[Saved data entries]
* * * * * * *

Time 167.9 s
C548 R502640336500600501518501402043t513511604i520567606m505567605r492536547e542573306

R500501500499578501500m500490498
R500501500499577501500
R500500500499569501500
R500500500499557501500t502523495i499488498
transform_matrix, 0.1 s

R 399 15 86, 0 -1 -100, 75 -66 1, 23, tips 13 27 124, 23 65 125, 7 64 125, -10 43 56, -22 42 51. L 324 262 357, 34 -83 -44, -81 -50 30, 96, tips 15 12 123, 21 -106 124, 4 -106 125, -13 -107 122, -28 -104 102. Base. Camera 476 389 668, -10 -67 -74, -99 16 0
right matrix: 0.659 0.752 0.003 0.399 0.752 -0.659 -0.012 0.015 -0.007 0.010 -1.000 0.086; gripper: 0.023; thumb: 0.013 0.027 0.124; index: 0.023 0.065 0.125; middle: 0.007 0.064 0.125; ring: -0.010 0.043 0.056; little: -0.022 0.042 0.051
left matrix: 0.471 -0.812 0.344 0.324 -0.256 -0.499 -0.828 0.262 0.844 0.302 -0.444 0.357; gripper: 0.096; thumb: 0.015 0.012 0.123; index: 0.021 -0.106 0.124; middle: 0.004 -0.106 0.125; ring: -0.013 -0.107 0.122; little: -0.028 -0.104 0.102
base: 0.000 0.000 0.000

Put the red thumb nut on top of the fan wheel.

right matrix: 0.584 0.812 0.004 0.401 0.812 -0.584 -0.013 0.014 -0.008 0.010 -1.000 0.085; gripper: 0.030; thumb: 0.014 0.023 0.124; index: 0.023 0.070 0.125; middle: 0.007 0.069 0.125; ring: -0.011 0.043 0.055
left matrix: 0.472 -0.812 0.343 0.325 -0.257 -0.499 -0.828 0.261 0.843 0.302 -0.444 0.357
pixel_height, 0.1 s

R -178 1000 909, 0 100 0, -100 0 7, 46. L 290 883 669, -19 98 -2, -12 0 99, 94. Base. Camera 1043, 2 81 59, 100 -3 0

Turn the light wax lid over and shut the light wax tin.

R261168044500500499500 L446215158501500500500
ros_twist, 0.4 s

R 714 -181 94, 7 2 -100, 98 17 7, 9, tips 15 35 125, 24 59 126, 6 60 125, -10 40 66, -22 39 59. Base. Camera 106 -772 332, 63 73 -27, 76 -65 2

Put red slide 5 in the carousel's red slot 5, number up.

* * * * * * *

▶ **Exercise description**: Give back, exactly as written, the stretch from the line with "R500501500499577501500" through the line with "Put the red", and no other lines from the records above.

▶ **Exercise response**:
R500501500499577501500
R500500500499569501500
R500500500499557501500t502523495i499488498
transform_matrix, 0.1 s

R 399 15 86, 0 -1 -100, 75 -66 1, 23, tips 13 27 124, 23 65 125, 7 64 125, -10 43 56, -22 42 51. L 324 262 357, 34 -83 -44, -81 -50 30, 96, tips 15 12 123, 21 -106 124, 4 -106 125, -13 -107 122, -28 -104 102. Base. Camera 476 389 668, -10 -67 -74, -99 16 0
right matrix: 0.659 0.752 0.003 0.399 0.752 -0.659 -0.012 0.015 -0.007 0.010 -1.000 0.086; gripper: 0.023; thumb: 0.013 0.027 0.124; index: 0.023 0.065 0.125; middle: 0.007 0.064 0.125; ring: -0.010 0.043 0.056; little: -0.022 0.042 0.051
left matrix: 0.471 -0.812 0.344 0.324 -0.256 -0.499 -0.828 0.262 0.844 0.302 -0.444 0.357; gripper: 0.096; thumb: 0.015 0.012 0.123; index: 0.021 -0.106 0.124; middle: 0.004 -0.106 0.125; ring: -0.013 -0.107 0.122; little: -0.028 -0.104 0.102
base: 0.000 0.000 0.000

Put the red thumb nut on top of the fan wheel.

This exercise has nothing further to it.